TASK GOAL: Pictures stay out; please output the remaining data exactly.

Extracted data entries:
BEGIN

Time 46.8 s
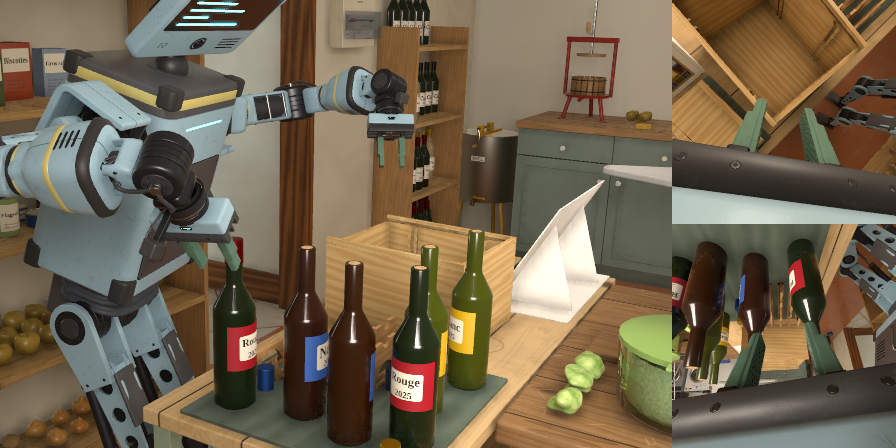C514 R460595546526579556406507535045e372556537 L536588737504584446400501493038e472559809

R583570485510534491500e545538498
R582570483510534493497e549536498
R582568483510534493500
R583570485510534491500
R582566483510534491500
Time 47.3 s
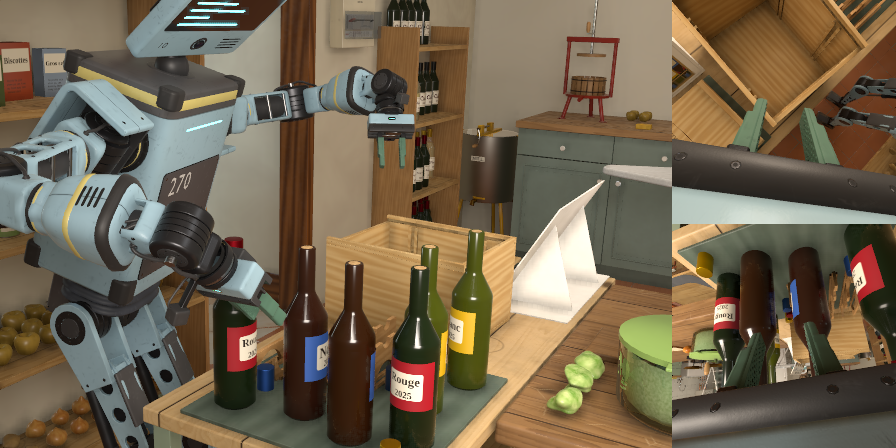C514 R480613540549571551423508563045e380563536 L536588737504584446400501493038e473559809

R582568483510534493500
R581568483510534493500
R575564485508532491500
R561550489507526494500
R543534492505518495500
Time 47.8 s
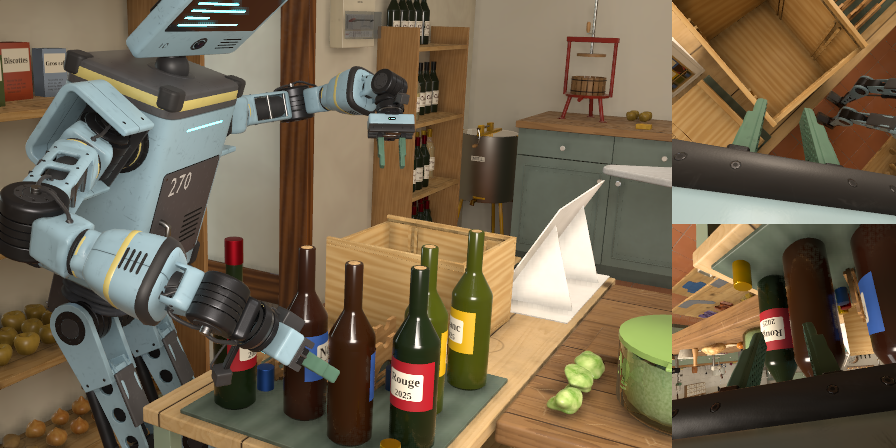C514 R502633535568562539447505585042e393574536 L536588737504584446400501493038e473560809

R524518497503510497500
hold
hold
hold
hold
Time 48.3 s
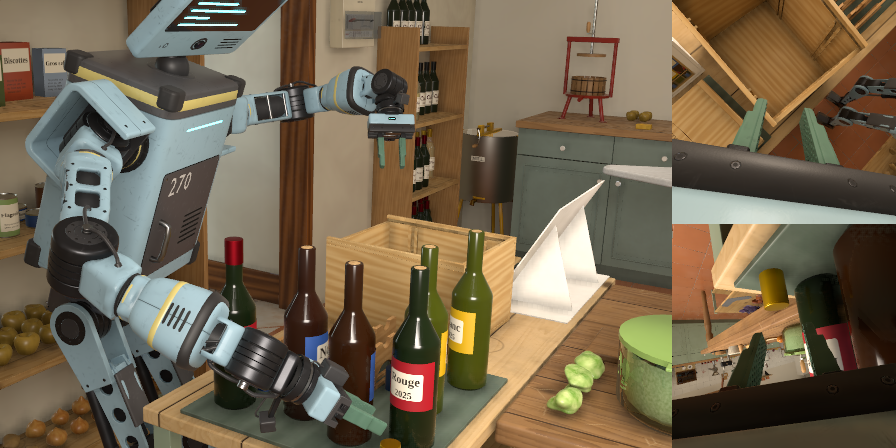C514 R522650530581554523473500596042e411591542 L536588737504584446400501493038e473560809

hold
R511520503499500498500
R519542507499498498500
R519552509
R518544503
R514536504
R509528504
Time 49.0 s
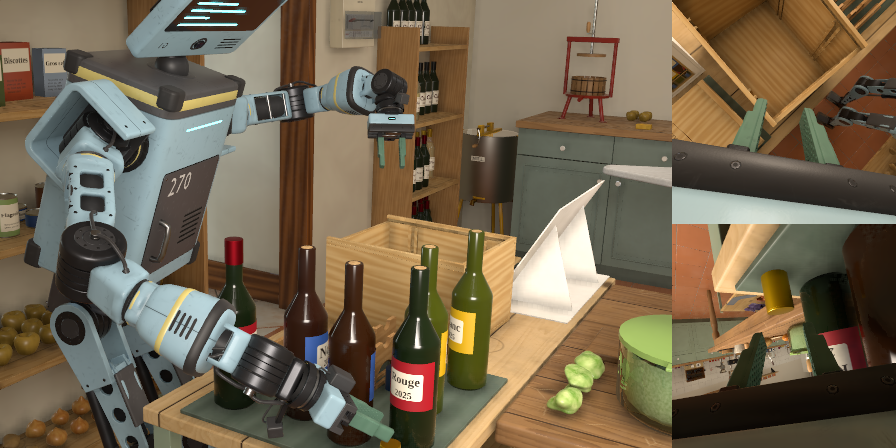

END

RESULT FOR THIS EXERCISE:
Time 46.8 s
C514 R460595546526579556406507535045e372556537 L536588737504584446400501493038e472559809

R583570485510534491500e545538498
R582570483510534493497e549536498
R582568483510534493500
R583570485510534491500
R582566483510534491500
Time 47.3 s
C514 R480613540549571551423508563045e380563536 L536588737504584446400501493038e473559809

R582568483510534493500
R581568483510534493500
R575564485508532491500
R561550489507526494500
R543534492505518495500
Time 47.8 s
C514 R502633535568562539447505585042e393574536 L536588737504584446400501493038e473560809

R524518497503510497500
hold
hold
hold
hold
Time 48.3 s
C514 R522650530581554523473500596042e411591542 L536588737504584446400501493038e473560809

hold
R511520503499500498500
R519542507499498498500
R519552509
R518544503
R514536504
R509528504
Time 49.0 s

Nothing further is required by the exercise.